2 is a view showing the configuration of a preferred embodiment of the control unit provided in the inverter in the power supply of the present invention. Here, reference numeral 200 denotes a first operator. The first calculator 200 subtracts the output command voltage from the detected voltage.

Reference numeral 210 is a PID (Proportional Integral Derivative) controller. The PID controller 210 generates a voltage control signal Vout by PID controlling the output signal of the first operator 200 according to a preset gain value.

Reference numeral 220 is a second operator. The second calculator 220 adds the frequency rising signal FRE_UP to the set 50/60 Hz control signal and subtracts the frequency falling signal FRE_DO.

Code 230 is a frequency calculator. The frequency calculator 230 calculates a frequency of the AC power to be supplied to the load according to the output signal of the second calculator 220.

Reference numeral 240 is an acceleration / deceleration setting unit. The acceleration / deceleration setting unit 240 generates an acceleration / deceleration control signal F_out for setting acceleration or deceleration of the PWM signal according to the frequency calculated by the frequency calculator 230.

Reference numeral 250 is a PWM signal generator. The PWM signal generator 250 may switch the DC power according to the voltage control signal Vout generated by the PID controller 210 and the acceleration / deceleration control signal F_out generated by the acceleration / deceleration setting unit 240. Generates a PWM signal.

In the power generator of the present invention having such a configuration, when supplying operating power to home appliances, AC power input from the outside is input to the inverter 120 through the MCCB 100. The inverter 120 rectifies and smoothes the input AC power into DC power.

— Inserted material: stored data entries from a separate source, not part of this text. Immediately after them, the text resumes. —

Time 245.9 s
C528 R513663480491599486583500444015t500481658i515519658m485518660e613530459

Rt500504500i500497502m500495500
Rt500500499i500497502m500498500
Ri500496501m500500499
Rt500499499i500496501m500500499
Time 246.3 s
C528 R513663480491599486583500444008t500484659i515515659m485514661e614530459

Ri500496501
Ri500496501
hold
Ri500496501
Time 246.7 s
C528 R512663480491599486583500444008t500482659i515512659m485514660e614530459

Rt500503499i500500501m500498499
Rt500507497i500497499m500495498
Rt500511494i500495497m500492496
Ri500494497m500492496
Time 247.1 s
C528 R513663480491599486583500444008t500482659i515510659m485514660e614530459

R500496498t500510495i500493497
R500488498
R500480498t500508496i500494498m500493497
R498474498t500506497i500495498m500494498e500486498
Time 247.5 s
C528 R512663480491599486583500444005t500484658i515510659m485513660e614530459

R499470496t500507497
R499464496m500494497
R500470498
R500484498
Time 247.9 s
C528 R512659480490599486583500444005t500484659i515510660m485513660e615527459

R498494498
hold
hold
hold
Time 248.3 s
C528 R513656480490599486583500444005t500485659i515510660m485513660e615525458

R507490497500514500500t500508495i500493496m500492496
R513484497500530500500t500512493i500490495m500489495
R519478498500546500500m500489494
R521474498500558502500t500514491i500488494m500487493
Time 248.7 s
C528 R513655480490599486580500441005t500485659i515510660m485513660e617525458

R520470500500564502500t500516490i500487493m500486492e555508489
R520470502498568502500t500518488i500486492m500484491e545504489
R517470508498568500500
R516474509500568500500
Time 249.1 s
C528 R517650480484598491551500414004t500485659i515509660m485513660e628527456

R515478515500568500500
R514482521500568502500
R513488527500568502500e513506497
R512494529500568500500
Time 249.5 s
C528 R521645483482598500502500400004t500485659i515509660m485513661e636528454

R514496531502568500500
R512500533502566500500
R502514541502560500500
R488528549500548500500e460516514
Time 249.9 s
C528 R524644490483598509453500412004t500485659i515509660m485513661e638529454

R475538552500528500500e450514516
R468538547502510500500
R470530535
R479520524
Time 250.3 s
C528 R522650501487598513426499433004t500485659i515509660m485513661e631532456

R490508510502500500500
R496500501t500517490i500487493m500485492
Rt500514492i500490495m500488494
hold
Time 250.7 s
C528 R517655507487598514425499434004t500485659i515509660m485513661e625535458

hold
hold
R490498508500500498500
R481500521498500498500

In addition, a control unit is provided inside the inverter 120, and the HMI 110 transmits an output command voltage to the control unit. For example, the HMI 110 and the control unit are connected by RS485 communication, and the HMI 110 has an output command voltage to be supplied to the home appliance to be tested by the operator, and the HMI 110 communicates with RS485. The output command voltage is transmitted to the controller.

In addition, the transducer 160 detects the output voltage of the transformer 140, steps down the detected voltage at a predetermined ratio, outputs the detected voltage, and inputs the detected voltage to the controller in the inverter 120.

In addition, the frequency rising signal FRE_UP and the frequency falling signal FRE_DO, which are set by the operator who tests the home appliance, are input to the controller in the inverter 120.

As shown in FIG. 2, the controller generates an error voltage by subtracting the output command voltage transmitted by the HMI 110 from the detected voltage of the transducer 160 and generating an error voltage. The PID controller 210 executes PID control with a preset gain value to generate a voltage control signal Vout.

The second calculator 220 adds the frequency rising signal FRE_UP to the input 50kHz or 60Hz signal and subtracts the frequency falling signal FRE_DO to generate an AC power frequency signal.

The frequency signal generated by the second calculator 220 is input to the frequency calculator 230 to calculate the frequency of the AC power, and the calculated frequency is input to the acceleration / deceleration setting unit 240 to accelerate or decelerate the PWM signal. It is set and generates an acceleration / deceleration control signal F_out according to the set acceleration or deceleration.

The voltage control signal Vout generated by the PID controller 210 and the acceleration / deceleration control signal F_out generated by the acceleration / deceleration setting unit 240 are input to the PWM signal generator 250 and the PWM signal generator ( 250 generates a PWM signal according to the voltage control signal Vout and the acceleration / deceleration control signal F_out.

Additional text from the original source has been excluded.